Eineinhalb Jahre ist das jetzt her, und für Swaantje Taube ist es immer noch ein Wunder, dass sie überlebt hat. Sie spricht offen darüber, ihr ist es wichtig, anderen Mut zu machen. Als sie das erste Mal bei Instagram über ihre Erkrankung, Haarausfall und Brustaufbau schreibt, sind die Reaktionen überwältigend. Sie hat sich verändert, ihr ganzes Leben hat sich verändert. Sie hat aufgehört, ihr ganzes Leben planen zu wollen, denkt in kleinen Schritten.

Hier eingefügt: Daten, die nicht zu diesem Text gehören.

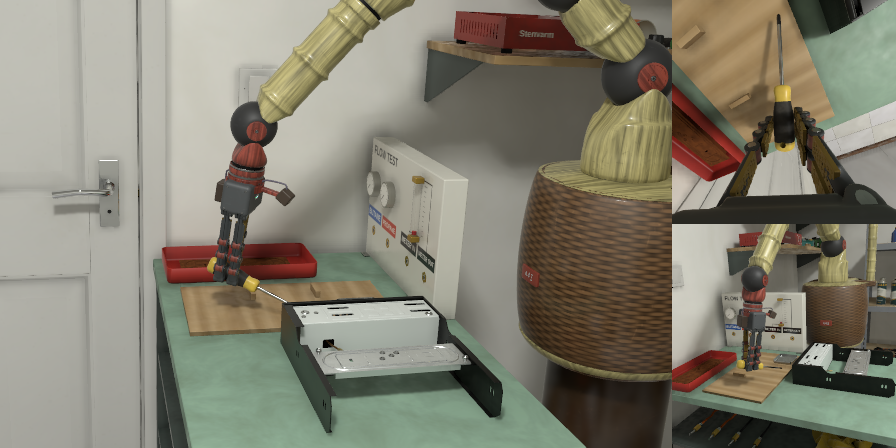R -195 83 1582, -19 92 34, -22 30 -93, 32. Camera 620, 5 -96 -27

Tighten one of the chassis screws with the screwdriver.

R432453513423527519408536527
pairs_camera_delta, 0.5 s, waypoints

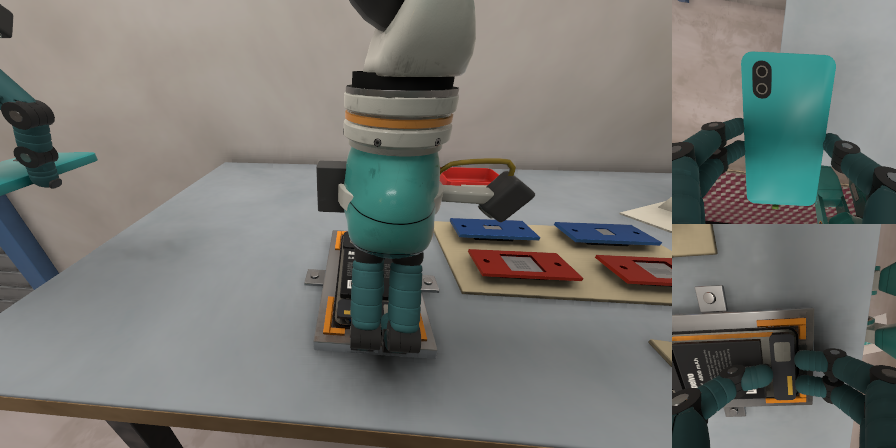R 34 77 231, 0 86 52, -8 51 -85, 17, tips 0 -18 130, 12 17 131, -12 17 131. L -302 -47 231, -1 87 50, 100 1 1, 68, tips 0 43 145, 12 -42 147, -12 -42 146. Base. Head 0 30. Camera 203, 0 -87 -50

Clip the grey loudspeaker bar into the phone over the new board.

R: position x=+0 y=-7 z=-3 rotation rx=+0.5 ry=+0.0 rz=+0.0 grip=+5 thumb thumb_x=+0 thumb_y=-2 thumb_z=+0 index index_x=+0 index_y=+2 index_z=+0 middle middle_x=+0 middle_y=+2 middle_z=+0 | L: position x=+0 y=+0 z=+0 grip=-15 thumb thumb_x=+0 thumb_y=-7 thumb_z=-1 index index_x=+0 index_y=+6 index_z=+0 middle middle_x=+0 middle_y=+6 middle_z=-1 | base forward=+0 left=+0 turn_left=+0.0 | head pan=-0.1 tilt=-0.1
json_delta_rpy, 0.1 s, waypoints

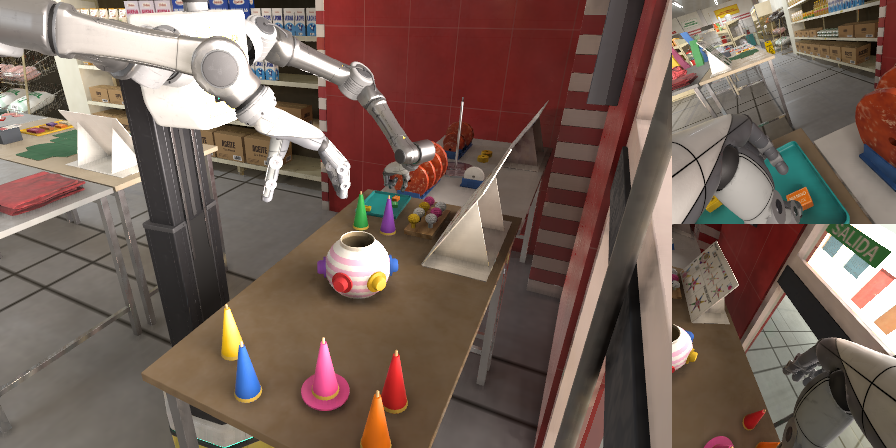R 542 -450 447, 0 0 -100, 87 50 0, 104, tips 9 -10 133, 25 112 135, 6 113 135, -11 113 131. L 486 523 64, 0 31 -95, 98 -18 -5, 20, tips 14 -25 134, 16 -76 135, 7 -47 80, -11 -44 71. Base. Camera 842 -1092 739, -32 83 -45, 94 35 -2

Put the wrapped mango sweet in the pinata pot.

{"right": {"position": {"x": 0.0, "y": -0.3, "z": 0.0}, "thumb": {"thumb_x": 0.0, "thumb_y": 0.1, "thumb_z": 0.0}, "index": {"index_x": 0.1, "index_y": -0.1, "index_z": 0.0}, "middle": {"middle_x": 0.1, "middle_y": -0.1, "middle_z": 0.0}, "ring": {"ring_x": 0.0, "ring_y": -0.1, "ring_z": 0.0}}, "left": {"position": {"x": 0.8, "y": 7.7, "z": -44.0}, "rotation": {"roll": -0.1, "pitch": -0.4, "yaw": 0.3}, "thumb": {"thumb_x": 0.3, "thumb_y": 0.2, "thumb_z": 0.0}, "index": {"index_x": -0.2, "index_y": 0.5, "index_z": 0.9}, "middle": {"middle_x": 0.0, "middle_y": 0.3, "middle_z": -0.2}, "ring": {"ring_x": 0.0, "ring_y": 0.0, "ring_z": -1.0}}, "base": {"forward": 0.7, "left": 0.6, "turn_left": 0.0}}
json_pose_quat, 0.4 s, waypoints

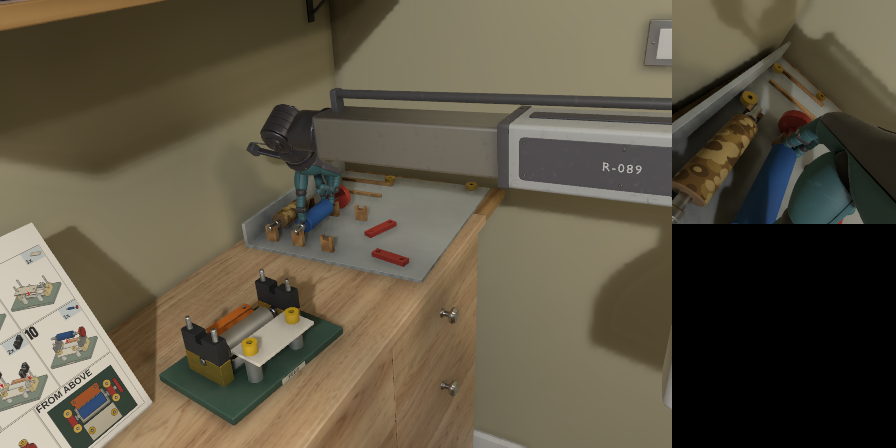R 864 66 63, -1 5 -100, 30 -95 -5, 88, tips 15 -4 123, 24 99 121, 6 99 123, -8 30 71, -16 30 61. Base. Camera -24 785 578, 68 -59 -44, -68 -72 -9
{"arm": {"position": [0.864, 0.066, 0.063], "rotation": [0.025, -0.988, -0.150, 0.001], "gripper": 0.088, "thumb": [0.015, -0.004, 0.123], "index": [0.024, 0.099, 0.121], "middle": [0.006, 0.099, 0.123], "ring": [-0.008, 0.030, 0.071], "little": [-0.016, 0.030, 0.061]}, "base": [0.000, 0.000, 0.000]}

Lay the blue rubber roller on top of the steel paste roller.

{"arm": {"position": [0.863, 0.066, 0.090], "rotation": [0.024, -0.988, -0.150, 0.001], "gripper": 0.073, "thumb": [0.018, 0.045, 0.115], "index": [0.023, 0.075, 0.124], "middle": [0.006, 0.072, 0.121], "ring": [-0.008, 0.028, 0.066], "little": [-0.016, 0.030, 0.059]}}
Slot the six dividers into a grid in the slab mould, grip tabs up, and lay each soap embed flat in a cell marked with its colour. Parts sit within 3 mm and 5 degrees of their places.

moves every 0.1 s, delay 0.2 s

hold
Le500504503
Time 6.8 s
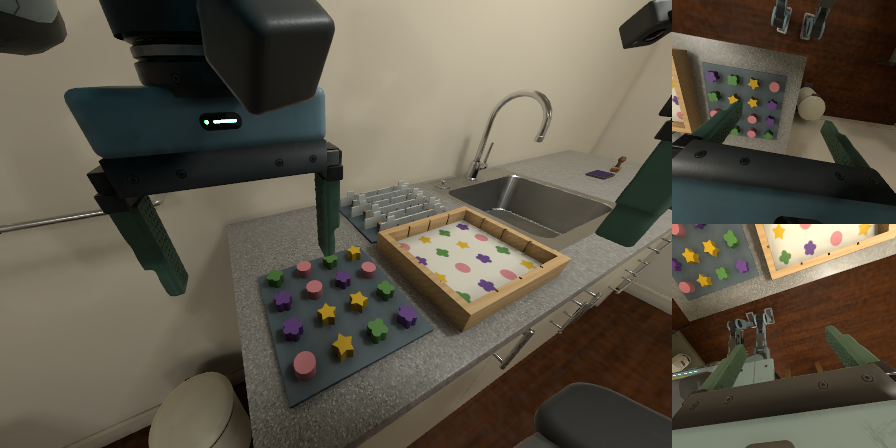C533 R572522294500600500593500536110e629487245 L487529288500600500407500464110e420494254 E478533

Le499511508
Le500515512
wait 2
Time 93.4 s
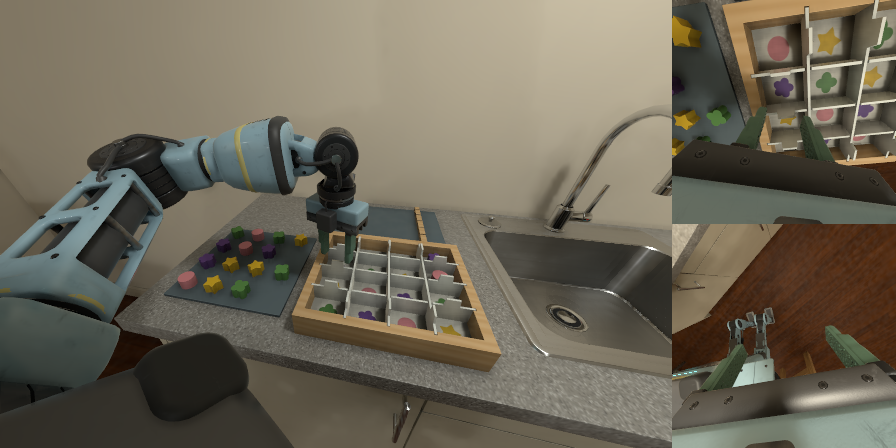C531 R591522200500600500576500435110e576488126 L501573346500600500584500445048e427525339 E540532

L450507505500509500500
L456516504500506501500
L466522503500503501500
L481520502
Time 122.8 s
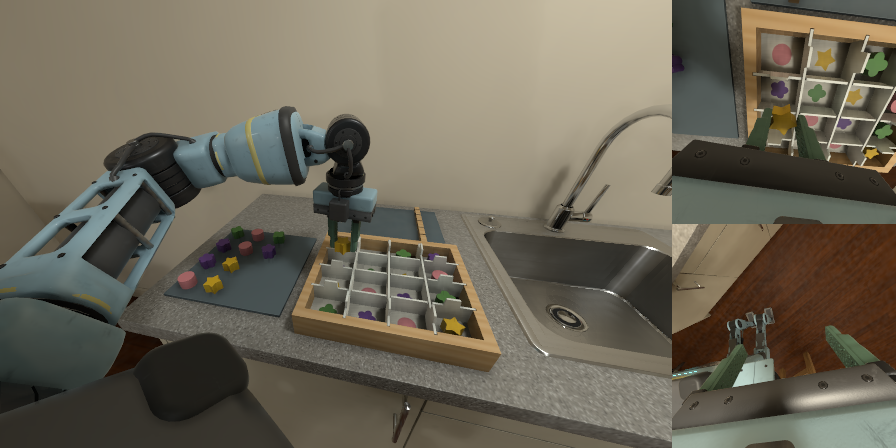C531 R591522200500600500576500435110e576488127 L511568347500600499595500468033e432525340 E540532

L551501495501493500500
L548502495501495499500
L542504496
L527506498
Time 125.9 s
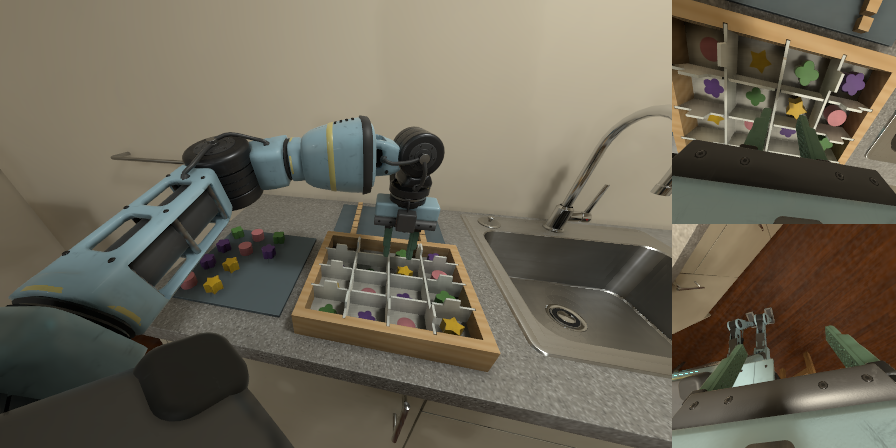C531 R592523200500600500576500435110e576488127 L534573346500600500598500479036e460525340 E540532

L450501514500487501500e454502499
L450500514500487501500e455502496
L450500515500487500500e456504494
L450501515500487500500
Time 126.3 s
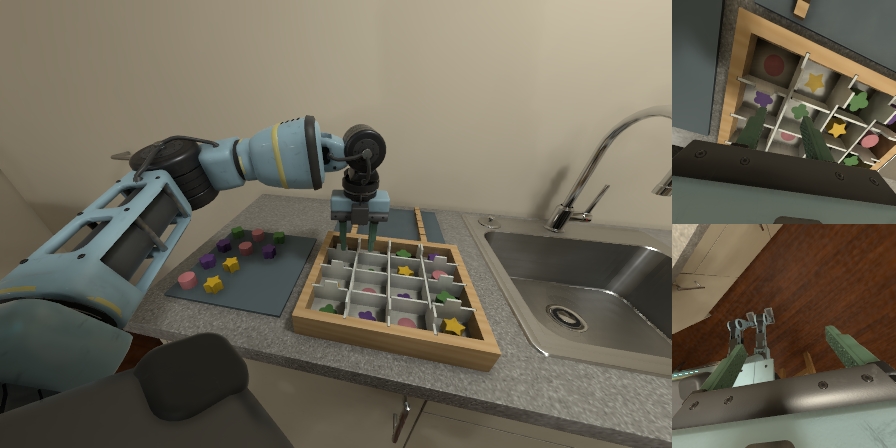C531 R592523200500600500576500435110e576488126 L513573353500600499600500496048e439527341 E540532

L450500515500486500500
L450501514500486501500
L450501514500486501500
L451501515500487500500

Carpe diem, nutze den Tag. Das ist ihr Motto. „Während der Krankheit ist mir immer mehr bewusst geworden, was ich danach machen möchte“, sagt Swaantje. Auch wenn sie ihren Job als Anwältin immer geliebt habe – irgendwie scheint es Zeit für einen Neuanfang zu sein. „Während der Arbeit an dem Online-Shop habe ich gemerkt, wie sehr mich Mode interessiert – und dass ich mich damit mehr beschäftigen möchte“, so Swaantje. Ihre Schwester Katja hat schon immer von einer eigenen Modelinie geträumt, jetzt tut es auch Swaantje. Zuerst erscheint es den beiden wie eine fixe Idee, doch dann überlegen sie immer öfter, wie man das aufziehen könnte. Welche Teile sie ins Sortiment mit aufnehmen würden, welche Stoffe sie nehmen würden und wo sie fertigen lassen würden. Auch wenn sie hin und her überlegen, im Herz steht die Entscheidung lange fest, bevor sie diese auch rational fällen. Sie wagen es. Anfang des Jahres ist die erste Kollektion von KajSaj erschienen, bestehend aus mehreren Strickmodellen und Blusen.

„Am Ende wird alles gut sein. Wenn es nicht in Ordnung ist, ist es nicht das Ende.“ Auch das ist so ein Zitat von Lennon. Aber es passt nur halb. Denn auch wenn alles gut ist: Am Ende sind Katja und Swaantje noch nicht. Sie fangen gerade erst an.